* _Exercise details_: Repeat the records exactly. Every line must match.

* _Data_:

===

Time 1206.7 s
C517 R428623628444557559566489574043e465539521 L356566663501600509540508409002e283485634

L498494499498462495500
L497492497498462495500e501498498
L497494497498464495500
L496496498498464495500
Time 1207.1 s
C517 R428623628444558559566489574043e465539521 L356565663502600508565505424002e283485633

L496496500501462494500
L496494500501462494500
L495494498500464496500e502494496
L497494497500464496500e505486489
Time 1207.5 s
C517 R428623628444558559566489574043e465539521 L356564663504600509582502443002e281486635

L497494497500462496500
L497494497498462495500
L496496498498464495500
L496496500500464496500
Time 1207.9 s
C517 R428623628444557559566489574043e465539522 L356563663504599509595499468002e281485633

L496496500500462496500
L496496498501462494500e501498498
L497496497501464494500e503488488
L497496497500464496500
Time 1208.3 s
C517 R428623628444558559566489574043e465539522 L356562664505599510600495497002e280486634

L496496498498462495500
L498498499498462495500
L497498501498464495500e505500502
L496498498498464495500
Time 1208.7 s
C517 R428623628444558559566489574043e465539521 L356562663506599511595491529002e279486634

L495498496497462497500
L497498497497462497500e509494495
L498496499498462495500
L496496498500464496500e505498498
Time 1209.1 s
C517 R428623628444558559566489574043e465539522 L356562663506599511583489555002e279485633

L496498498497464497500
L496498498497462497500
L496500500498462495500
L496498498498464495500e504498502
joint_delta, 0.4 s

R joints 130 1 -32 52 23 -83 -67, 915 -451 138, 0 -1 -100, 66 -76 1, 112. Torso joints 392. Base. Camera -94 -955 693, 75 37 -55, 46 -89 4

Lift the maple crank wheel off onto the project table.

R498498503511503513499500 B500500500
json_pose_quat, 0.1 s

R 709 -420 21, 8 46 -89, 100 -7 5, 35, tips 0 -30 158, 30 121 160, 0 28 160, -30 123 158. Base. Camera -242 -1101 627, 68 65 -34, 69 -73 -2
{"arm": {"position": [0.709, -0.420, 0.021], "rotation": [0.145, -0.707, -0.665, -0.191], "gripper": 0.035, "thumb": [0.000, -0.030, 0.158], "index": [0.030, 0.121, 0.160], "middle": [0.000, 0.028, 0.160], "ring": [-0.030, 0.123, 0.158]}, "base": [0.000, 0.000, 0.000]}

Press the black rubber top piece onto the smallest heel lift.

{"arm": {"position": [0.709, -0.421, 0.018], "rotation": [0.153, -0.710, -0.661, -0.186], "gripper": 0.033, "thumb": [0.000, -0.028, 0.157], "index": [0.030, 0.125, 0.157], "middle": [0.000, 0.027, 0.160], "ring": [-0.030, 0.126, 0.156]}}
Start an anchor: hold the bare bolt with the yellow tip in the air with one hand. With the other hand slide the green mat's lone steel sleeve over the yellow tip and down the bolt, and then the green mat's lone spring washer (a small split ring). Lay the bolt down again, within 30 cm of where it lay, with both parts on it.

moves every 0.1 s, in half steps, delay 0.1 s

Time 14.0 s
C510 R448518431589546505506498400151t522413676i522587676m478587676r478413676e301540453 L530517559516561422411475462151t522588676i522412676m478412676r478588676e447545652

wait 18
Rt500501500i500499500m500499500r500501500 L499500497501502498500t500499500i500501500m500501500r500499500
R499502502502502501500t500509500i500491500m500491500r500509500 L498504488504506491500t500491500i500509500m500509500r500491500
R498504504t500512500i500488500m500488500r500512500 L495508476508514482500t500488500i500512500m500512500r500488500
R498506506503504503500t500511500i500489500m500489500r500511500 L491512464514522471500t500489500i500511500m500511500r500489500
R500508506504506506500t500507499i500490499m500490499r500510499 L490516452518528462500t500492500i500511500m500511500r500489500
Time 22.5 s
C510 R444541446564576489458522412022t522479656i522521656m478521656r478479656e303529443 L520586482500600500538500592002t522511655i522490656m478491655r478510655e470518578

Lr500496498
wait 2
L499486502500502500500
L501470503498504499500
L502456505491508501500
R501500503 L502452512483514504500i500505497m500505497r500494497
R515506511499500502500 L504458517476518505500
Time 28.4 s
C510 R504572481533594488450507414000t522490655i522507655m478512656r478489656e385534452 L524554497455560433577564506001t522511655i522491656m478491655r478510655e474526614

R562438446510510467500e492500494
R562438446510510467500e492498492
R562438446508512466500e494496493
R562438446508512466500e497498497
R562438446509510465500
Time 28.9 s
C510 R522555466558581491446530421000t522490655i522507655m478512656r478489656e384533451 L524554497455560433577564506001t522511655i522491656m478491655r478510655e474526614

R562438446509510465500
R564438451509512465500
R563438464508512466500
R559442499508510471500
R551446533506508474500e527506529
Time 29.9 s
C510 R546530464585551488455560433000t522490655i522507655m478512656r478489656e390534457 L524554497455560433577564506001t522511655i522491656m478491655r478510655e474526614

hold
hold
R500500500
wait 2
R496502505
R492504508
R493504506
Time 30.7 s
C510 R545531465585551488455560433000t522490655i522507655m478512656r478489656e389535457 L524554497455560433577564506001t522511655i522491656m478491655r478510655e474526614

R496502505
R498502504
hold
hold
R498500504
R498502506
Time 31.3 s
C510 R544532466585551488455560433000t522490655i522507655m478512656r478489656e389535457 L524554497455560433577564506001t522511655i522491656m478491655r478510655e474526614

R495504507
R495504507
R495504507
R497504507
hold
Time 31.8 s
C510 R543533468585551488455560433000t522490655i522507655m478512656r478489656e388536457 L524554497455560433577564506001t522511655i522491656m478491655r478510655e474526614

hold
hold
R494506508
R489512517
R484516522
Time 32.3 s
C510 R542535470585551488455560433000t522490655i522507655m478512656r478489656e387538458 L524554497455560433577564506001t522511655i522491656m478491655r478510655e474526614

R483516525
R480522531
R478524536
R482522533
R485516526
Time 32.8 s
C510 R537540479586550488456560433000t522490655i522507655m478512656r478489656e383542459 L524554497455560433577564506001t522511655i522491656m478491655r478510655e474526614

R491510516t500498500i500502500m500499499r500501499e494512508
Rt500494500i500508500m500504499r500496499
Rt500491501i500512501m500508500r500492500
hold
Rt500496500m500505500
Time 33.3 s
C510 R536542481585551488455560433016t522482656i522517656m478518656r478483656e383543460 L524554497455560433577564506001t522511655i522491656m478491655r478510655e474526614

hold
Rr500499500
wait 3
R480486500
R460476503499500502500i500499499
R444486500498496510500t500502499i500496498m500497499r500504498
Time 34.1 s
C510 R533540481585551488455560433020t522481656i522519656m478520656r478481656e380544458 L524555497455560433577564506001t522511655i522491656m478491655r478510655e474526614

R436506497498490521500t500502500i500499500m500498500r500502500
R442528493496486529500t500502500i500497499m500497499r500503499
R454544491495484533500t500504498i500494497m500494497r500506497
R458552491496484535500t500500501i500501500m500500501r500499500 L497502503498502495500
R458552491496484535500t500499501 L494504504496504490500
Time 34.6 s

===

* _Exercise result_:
Time 1206.7 s
C517 R428623628444557559566489574043e465539521 L356566663501600509540508409002e283485634

L498494499498462495500
L497492497498462495500e501498498
L497494497498464495500
L496496498498464495500
Time 1207.1 s
C517 R428623628444558559566489574043e465539521 L356565663502600508565505424002e283485633

L496496500501462494500
L496494500501462494500
L495494498500464496500e502494496
L497494497500464496500e505486489
Time 1207.5 s
C517 R428623628444558559566489574043e465539521 L356564663504600509582502443002e281486635

L497494497500462496500
L497494497498462495500
L496496498498464495500
L496496500500464496500
Time 1207.9 s
C517 R428623628444557559566489574043e465539522 L356563663504599509595499468002e281485633

L496496500500462496500
L496496498501462494500e501498498
L497496497501464494500e503488488
L497496497500464496500
Time 1208.3 s
C517 R428623628444558559566489574043e465539522 L356562664505599510600495497002e280486634

L496496498498462495500
L498498499498462495500
L497498501498464495500e505500502
L496498498498464495500
Time 1208.7 s
C517 R428623628444558559566489574043e465539521 L356562663506599511595491529002e279486634

L495498496497462497500
L497498497497462497500e509494495
L498496499498462495500
L496496498500464496500e505498498
Time 1209.1 s
C517 R428623628444558559566489574043e465539522 L356562663506599511583489555002e279485633

L496498498497464497500
L496498498497462497500
L496500500498462495500
L496498498498464495500e504498502
joint_delta, 0.4 s

R joints 130 1 -32 52 23 -83 -67, 915 -451 138, 0 -1 -100, 66 -76 1, 112. Torso joints 392. Base. Camera -94 -955 693, 75 37 -55, 46 -89 4

Lift the maple crank wheel off onto the project table.

R498498503511503513499500 B500500500
json_pose_quat, 0.1 s

R 709 -420 21, 8 46 -89, 100 -7 5, 35, tips 0 -30 158, 30 121 160, 0 28 160, -30 123 158. Base. Camera -242 -1101 627, 68 65 -34, 69 -73 -2
{"arm": {"position": [0.709, -0.420, 0.021], "rotation": [0.145, -0.707, -0.665, -0.191], "gripper": 0.035, "thumb": [0.000, -0.030, 0.158], "index": [0.030, 0.121, 0.160], "middle": [0.000, 0.028, 0.160], "ring": [-0.030, 0.123, 0.158]}, "base": [0.000, 0.000, 0.000]}

Press the black rubber top piece onto the smallest heel lift.

{"arm": {"position": [0.709, -0.421, 0.018], "rotation": [0.153, -0.710, -0.661, -0.186], "gripper": 0.033, "thumb": [0.000, -0.028, 0.157], "index": [0.030, 0.125, 0.157], "middle": [0.000, 0.027, 0.160], "ring": [-0.030, 0.126, 0.156]}}
Start an anchor: hold the bare bolt with the yellow tip in the air with one hand. With the other hand slide the green mat's lone steel sleeve over the yellow tip and down the bolt, and then the green mat's lone spring washer (a small split ring). Lay the bolt down again, within 30 cm of where it lay, with both parts on it.

moves every 0.1 s, in half steps, delay 0.1 s

Time 14.0 s
C510 R448518431589546505506498400151t522413676i522587676m478587676r478413676e301540453 L530517559516561422411475462151t522588676i522412676m478412676r478588676e447545652

wait 18
Rt500501500i500499500m500499500r500501500 L499500497501502498500t500499500i500501500m500501500r500499500
R499502502502502501500t500509500i500491500m500491500r500509500 L498504488504506491500t500491500i500509500m500509500r500491500
R498504504t500512500i500488500m500488500r500512500 L495508476508514482500t500488500i500512500m500512500r500488500
R498506506503504503500t500511500i500489500m500489500r500511500 L491512464514522471500t500489500i500511500m500511500r500489500
R500508506504506506500t500507499i500490499m500490499r500510499 L490516452518528462500t500492500i500511500m500511500r500489500
Time 22.5 s
C510 R444541446564576489458522412022t522479656i522521656m478521656r478479656e303529443 L520586482500600500538500592002t522511655i522490656m478491655r478510655e470518578

Lr500496498
wait 2
L499486502500502500500
L501470503498504499500
L502456505491508501500
R501500503 L502452512483514504500i500505497m500505497r500494497
R515506511499500502500 L504458517476518505500
Time 28.4 s
C510 R504572481533594488450507414000t522490655i522507655m478512656r478489656e385534452 L524554497455560433577564506001t522511655i522491656m478491655r478510655e474526614

R562438446510510467500e492500494
R562438446510510467500e492498492
R562438446508512466500e494496493
R562438446508512466500e497498497
R562438446509510465500
Time 28.9 s
C510 R522555466558581491446530421000t522490655i522507655m478512656r478489656e384533451 L524554497455560433577564506001t522511655i522491656m478491655r478510655e474526614

R562438446509510465500
R564438451509512465500
R563438464508512466500
R559442499508510471500
R551446533506508474500e527506529
Time 29.9 s
C510 R546530464585551488455560433000t522490655i522507655m478512656r478489656e390534457 L524554497455560433577564506001t522511655i522491656m478491655r478510655e474526614

hold
hold
R500500500
wait 2
R496502505
R492504508
R493504506
Time 30.7 s
C510 R545531465585551488455560433000t522490655i522507655m478512656r478489656e389535457 L524554497455560433577564506001t522511655i522491656m478491655r478510655e474526614

R496502505
R498502504
hold
hold
R498500504
R498502506
Time 31.3 s
C510 R544532466585551488455560433000t522490655i522507655m478512656r478489656e389535457 L524554497455560433577564506001t522511655i522491656m478491655r478510655e474526614

R495504507
R495504507
R495504507
R497504507
hold
Time 31.8 s
C510 R543533468585551488455560433000t522490655i522507655m478512656r478489656e388536457 L524554497455560433577564506001t522511655i522491656m478491655r478510655e474526614

hold
hold
R494506508
R489512517
R484516522
Time 32.3 s
C510 R542535470585551488455560433000t522490655i522507655m478512656r478489656e387538458 L524554497455560433577564506001t522511655i522491656m478491655r478510655e474526614

R483516525
R480522531
R478524536
R482522533
R485516526
Time 32.8 s
C510 R537540479586550488456560433000t522490655i522507655m478512656r478489656e383542459 L524554497455560433577564506001t522511655i522491656m478491655r478510655e474526614

R491510516t500498500i500502500m500499499r500501499e494512508
Rt500494500i500508500m500504499r500496499
Rt500491501i500512501m500508500r500492500
hold
Rt500496500m500505500
Time 33.3 s
C510 R536542481585551488455560433016t522482656i522517656m478518656r478483656e383543460 L524554497455560433577564506001t522511655i522491656m478491655r478510655e474526614

hold
Rr500499500
wait 3
R480486500
R460476503499500502500i500499499
R444486500498496510500t500502499i500496498m500497499r500504498
Time 34.1 s
C510 R533540481585551488455560433020t522481656i522519656m478520656r478481656e380544458 L524555497455560433577564506001t522511655i522491656m478491655r478510655e474526614

R436506497498490521500t500502500i500499500m500498500r500502500
R442528493496486529500t500502500i500497499m500497499r500503499
R454544491495484533500t500504498i500494497m500494497r500506497
R458552491496484535500t500500501i500501500m500500501r500499500 L497502503498502495500
R458552491496484535500t500499501 L494504504496504490500
Time 34.6 s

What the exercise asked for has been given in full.